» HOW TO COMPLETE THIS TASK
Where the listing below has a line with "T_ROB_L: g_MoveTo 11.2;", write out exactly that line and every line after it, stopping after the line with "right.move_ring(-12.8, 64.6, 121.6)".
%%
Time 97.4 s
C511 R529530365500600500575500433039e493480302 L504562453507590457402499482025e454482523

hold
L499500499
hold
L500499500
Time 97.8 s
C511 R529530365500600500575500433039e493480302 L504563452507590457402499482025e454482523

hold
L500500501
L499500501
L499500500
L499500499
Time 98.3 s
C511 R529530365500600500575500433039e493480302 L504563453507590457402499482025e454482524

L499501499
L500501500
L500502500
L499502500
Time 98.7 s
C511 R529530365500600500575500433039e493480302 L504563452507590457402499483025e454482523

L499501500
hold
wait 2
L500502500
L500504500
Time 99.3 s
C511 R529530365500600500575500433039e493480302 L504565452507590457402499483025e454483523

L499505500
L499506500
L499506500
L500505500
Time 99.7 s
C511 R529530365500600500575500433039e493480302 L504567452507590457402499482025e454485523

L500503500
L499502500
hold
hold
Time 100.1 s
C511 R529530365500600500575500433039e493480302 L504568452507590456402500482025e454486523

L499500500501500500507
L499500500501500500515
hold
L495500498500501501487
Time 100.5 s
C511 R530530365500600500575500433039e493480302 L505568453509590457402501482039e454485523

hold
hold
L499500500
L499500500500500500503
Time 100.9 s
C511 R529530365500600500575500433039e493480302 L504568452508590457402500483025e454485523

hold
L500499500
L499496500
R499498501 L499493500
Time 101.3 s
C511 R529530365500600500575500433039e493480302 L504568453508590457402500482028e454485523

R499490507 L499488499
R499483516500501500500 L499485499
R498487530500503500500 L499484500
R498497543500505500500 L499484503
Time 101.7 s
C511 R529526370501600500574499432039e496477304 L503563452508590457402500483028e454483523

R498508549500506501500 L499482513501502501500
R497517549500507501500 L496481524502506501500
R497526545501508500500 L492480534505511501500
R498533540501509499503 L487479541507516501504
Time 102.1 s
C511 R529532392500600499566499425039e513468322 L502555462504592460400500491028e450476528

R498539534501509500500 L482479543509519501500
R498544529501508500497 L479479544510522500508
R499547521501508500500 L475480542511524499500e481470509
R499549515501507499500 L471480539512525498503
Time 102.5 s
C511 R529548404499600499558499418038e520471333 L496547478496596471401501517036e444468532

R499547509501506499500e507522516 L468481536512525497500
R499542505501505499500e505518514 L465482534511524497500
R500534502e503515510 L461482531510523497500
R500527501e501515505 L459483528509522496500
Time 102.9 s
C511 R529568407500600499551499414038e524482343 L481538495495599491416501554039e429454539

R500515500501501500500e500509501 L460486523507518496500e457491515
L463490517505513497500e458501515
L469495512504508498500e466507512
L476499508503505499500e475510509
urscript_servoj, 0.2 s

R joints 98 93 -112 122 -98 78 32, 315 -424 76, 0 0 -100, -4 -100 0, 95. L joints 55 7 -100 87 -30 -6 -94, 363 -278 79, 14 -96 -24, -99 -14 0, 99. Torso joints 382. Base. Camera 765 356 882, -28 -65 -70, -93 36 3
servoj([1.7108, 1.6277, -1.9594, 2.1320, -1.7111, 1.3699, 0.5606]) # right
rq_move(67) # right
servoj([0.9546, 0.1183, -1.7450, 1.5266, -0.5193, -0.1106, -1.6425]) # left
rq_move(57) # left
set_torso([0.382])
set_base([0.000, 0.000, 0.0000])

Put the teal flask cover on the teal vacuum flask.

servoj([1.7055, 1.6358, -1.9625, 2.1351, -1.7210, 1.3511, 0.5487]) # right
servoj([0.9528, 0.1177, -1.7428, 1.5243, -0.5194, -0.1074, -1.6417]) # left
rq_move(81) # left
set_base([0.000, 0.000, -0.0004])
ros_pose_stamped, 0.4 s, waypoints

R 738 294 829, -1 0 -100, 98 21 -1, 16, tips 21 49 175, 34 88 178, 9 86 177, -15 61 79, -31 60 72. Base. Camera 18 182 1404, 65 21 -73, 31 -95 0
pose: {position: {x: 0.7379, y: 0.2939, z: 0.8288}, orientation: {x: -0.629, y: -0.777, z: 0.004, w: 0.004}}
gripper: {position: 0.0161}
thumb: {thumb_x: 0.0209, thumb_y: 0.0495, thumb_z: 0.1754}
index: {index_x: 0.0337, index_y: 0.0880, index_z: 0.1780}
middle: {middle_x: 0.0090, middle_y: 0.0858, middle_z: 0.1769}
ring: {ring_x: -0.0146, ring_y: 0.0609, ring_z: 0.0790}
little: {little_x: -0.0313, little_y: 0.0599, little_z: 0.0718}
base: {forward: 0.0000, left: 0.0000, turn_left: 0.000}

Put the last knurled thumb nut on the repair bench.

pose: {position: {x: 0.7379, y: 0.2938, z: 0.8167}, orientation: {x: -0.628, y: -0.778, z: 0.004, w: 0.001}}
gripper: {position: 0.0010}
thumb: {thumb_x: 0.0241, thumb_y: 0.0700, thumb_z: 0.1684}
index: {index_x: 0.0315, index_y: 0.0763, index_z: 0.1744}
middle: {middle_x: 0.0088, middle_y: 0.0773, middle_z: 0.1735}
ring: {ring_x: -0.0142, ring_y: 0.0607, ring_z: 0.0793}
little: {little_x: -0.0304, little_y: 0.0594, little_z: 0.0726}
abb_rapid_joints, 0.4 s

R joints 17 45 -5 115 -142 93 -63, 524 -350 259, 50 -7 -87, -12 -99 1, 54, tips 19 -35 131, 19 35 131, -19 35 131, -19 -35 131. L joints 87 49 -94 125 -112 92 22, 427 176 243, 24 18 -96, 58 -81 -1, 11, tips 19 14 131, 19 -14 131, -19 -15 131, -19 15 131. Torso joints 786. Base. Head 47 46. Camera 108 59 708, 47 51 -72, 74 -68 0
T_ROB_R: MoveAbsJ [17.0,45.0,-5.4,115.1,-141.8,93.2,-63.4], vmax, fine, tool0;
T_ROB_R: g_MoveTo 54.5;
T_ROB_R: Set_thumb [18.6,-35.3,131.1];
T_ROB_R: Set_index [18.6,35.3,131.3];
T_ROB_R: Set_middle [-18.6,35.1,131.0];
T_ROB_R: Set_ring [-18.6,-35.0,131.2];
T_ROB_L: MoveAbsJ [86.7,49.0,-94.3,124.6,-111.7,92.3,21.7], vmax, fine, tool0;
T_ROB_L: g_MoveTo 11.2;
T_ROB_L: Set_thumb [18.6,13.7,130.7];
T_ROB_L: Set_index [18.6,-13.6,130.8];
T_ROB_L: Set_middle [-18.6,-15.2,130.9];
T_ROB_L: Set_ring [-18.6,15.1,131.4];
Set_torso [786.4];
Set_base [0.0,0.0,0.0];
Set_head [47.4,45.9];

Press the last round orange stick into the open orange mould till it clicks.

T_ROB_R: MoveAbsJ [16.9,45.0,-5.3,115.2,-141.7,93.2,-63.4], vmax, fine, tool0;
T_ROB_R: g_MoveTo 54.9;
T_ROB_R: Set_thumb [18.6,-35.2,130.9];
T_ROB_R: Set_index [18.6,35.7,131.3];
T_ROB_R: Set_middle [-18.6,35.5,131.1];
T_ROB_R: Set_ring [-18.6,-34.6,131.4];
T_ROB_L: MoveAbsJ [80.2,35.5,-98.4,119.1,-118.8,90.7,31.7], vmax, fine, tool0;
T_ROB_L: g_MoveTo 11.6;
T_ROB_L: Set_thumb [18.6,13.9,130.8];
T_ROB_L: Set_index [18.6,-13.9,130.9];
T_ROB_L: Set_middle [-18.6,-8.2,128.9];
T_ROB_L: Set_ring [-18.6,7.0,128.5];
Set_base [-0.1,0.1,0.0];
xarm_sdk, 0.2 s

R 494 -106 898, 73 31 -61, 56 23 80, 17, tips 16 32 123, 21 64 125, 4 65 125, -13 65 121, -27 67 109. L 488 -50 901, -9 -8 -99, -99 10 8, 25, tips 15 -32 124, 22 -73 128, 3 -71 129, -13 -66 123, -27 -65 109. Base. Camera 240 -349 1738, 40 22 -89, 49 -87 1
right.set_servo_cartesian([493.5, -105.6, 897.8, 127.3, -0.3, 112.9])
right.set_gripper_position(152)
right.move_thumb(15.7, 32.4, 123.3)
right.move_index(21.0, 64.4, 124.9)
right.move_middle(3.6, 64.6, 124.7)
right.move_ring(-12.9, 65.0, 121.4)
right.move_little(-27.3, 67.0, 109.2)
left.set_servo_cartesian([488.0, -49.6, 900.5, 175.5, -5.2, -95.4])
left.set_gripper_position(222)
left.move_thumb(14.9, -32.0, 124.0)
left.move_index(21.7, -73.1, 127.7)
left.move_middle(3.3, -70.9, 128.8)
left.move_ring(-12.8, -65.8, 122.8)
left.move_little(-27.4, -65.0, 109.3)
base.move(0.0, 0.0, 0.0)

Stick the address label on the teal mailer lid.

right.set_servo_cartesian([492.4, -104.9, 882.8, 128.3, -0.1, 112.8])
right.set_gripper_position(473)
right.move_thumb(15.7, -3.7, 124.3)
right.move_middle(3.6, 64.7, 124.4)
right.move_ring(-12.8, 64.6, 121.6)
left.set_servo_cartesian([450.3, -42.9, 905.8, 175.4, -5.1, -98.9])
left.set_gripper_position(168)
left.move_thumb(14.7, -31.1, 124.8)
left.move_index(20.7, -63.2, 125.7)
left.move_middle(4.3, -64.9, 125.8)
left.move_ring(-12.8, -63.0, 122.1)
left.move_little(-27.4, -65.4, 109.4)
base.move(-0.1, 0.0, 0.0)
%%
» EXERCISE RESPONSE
T_ROB_L: g_MoveTo 11.2;
T_ROB_L: Set_thumb [18.6,13.7,130.7];
T_ROB_L: Set_index [18.6,-13.6,130.8];
T_ROB_L: Set_middle [-18.6,-15.2,130.9];
T_ROB_L: Set_ring [-18.6,15.1,131.4];
Set_torso [786.4];
Set_base [0.0,0.0,0.0];
Set_head [47.4,45.9];

Press the last round orange stick into the open orange mould till it clicks.

T_ROB_R: MoveAbsJ [16.9,45.0,-5.3,115.2,-141.7,93.2,-63.4], vmax, fine, tool0;
T_ROB_R: g_MoveTo 54.9;
T_ROB_R: Set_thumb [18.6,-35.2,130.9];
T_ROB_R: Set_index [18.6,35.7,131.3];
T_ROB_R: Set_middle [-18.6,35.5,131.1];
T_ROB_R: Set_ring [-18.6,-34.6,131.4];
T_ROB_L: MoveAbsJ [80.2,35.5,-98.4,119.1,-118.8,90.7,31.7], vmax, fine, tool0;
T_ROB_L: g_MoveTo 11.6;
T_ROB_L: Set_thumb [18.6,13.9,130.8];
T_ROB_L: Set_index [18.6,-13.9,130.9];
T_ROB_L: Set_middle [-18.6,-8.2,128.9];
T_ROB_L: Set_ring [-18.6,7.0,128.5];
Set_base [-0.1,0.1,0.0];
xarm_sdk, 0.2 s

R 494 -106 898, 73 31 -61, 56 23 80, 17, tips 16 32 123, 21 64 125, 4 65 125, -13 65 121, -27 67 109. L 488 -50 901, -9 -8 -99, -99 10 8, 25, tips 15 -32 124, 22 -73 128, 3 -71 129, -13 -66 123, -27 -65 109. Base. Camera 240 -349 1738, 40 22 -89, 49 -87 1
right.set_servo_cartesian([493.5, -105.6, 897.8, 127.3, -0.3, 112.9])
right.set_gripper_position(152)
right.move_thumb(15.7, 32.4, 123.3)
right.move_index(21.0, 64.4, 124.9)
right.move_middle(3.6, 64.6, 124.7)
right.move_ring(-12.9, 65.0, 121.4)
right.move_little(-27.3, 67.0, 109.2)
left.set_servo_cartesian([488.0, -49.6, 900.5, 175.5, -5.2, -95.4])
left.set_gripper_position(222)
left.move_thumb(14.9, -32.0, 124.0)
left.move_index(21.7, -73.1, 127.7)
left.move_middle(3.3, -70.9, 128.8)
left.move_ring(-12.8, -65.8, 122.8)
left.move_little(-27.4, -65.0, 109.3)
base.move(0.0, 0.0, 0.0)

Stick the address label on the teal mailer lid.

right.set_servo_cartesian([492.4, -104.9, 882.8, 128.3, -0.1, 112.8])
right.set_gripper_position(473)
right.move_thumb(15.7, -3.7, 124.3)
right.move_middle(3.6, 64.7, 124.4)
right.move_ring(-12.8, 64.6, 121.6)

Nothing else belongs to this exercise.